TDD for infrastructure with Vagrant

2020-08-01 6 min read martin

Introduction

For many years (almost decades) developers have been practicing test driven development and write tests to get confidence that their code works.

However, with the rise of infrastructure as code where DevOps engineers try to describe infrastructure provisioning using code, this is something that is not observed generally. In many situations I have encountered infrastructure that

is not ephemeral
is not setup with automation tools
is not complete
is just buggy in the beginning
just fails the first deployment

So wouldn’t we love to see infrastructure development following the test driven development paradigm by

Writing infrastructure tests first
Code infrastructure
And repeat that cycle until we are done

In this post and some more posts to follow later I will look at tools for

Infrastructure Testing
Creating Virtual Machines (and discuss why this may fail with continuous delivery/deployment)
Machine Provisioning
Modeling (and testing) a pipeline

While looking at those tools I will demonstrate how to do test driven development for setting up a cluster of 3 nodes. Each of them will have a Docker engine and the ntp service installed. Finally I will try to scale that to n+ nodes and demo how to do a fully automated build for the infrastructure using a build engine.

Test driven development

Test specifications

While there are numerous test frameworks available for supporting TDD for application coding we have only a few candidates when it comes to infrastructure testing. There may be more tools, but the ones below I have found most helpful for different tasks.

chef inspec (Ruby DSL)
server-spec (Ruby DSL)
bats (bash shell script)

While the first two I judge as first class tools for testing infrastructure, I find the latter is perfect for testing shell scripts. So we could say the first two are good for integration testing while the latter allows decent unit testing.

For the upcoming experiments I will be using chef inspec which provides a DSL based on Ruby.

Target infrastructure

In order to test the provisioning scripts we need some target nodes for running the provisioning scripts and then running the test specifications against.

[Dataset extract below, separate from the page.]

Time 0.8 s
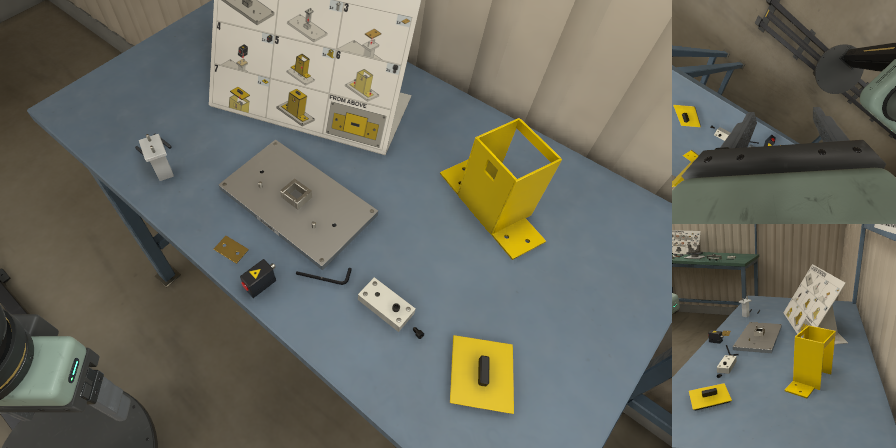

We can probably start off with virtual machines such as VirtualBox, HyperV, Vmware, etc. This is the traditional approach and eventually we will experience that provisioning virtual machines is quite slow and will not give a nice TDD experience. So in some follow-up posts I will move on to use containers (like Docker containers) or lightning fast KVM/firecracker based machines with weaveworks’s footloose and ignite.

VirtualBox and Vagrant

I’m going to demonstrate a full TDD cycle of writing tests, writing the infrastructure code and run the tests until everything works as specified. VirtualBox is going to be the provider for the virtual machines and Hashicorp’s Vagrant will do the work of setting up the machines.

Write some tests first

The Chef inspec DSL is pretty much self-explanatory.

Test specification ntp.rb

describe service('ntp') do
  it { should be_installed }
  it { should be_enabled }
  it { should be_running }
end

For executing the spec we need a target host that we connect through SSH (using a private/public key pair). We will create this host and the SSH keys in just a moment.

inspec exec ntp.rb \
    --target ssh://vagrant@172.28.127.100:22 \
    --key-files ../vagrant/.vagrant/machines/vagrant-node-0/virtualbox/private_key

Build the execution environment (hosts)

Now Vagrant comes to play for creating and running the target host(s). Vagrant provides a Ruby based DSL to configure VirtualBox and the hosts. For connecting to the hosts, Vagrant also automatically creates a set of SSH private/public keys files for each node.

  config.vm.provider "virtualbox" do |vb|
    vb.memory = ENV['BOX_MEMORY'] || "256"
    vb.linked_clone = true
  end
  (0..2).each do |i|
    config.vm.define "vagrant-node-#{i}" do |machine|
      machine.vm.hostname = "vagrant-node-#{i}"
      # assign a well known IP address for ansible inventory
      machine.vm.network "private_network", ip: "172.28.127.#{100+i}"
    end
  end

To start the hosts we run the command below and also take some timing metrics.

time vagrant up

Vagrant firing up the hosts the first time takes about 1 minute, 51 seconds on my decent MacBook Pro. This is way too slow given that we periodically have to teardown and recreate the machines for testing the provisioning scripts.

But let’s get the next task done, writing some infrastructure code.

Infrastructure as code with Ansible

I have decided to use Ansible as it is simple to setup and use. But even more important we can run it agent-less. I’m not going to explain how Ansible works, this is beyond the scope of that post. All of the setup is in the main/ansible folder that contains Ansible playbooks and inventory.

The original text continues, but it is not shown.